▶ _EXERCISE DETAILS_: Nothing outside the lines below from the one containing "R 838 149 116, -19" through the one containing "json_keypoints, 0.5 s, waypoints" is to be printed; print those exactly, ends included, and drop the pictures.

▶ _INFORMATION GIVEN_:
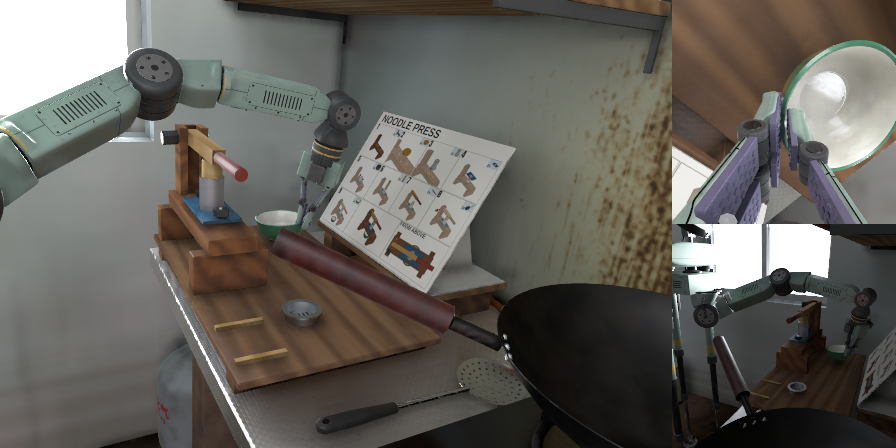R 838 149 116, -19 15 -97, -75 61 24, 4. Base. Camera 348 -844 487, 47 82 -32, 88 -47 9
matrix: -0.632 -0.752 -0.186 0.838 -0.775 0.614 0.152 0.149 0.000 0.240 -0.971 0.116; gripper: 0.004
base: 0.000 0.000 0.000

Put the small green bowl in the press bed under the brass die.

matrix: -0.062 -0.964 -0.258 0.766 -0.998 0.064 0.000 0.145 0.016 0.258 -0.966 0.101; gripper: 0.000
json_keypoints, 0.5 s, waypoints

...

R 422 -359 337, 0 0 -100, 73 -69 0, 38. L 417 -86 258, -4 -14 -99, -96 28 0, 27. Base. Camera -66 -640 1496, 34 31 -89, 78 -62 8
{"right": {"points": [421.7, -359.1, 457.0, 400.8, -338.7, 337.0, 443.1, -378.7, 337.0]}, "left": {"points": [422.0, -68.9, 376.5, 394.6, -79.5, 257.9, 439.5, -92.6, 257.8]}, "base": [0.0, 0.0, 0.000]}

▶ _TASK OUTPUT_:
R 838 149 116, -19 15 -97, -75 61 24, 4. Base. Camera 348 -844 487, 47 82 -32, 88 -47 9
matrix: -0.632 -0.752 -0.186 0.838 -0.775 0.614 0.152 0.149 0.000 0.240 -0.971 0.116; gripper: 0.004
base: 0.000 0.000 0.000

Put the small green bowl in the press bed under the brass die.

matrix: -0.062 -0.964 -0.258 0.766 -0.998 0.064 0.000 0.145 0.016 0.258 -0.966 0.101; gripper: 0.000
json_keypoints, 0.5 s, waypoints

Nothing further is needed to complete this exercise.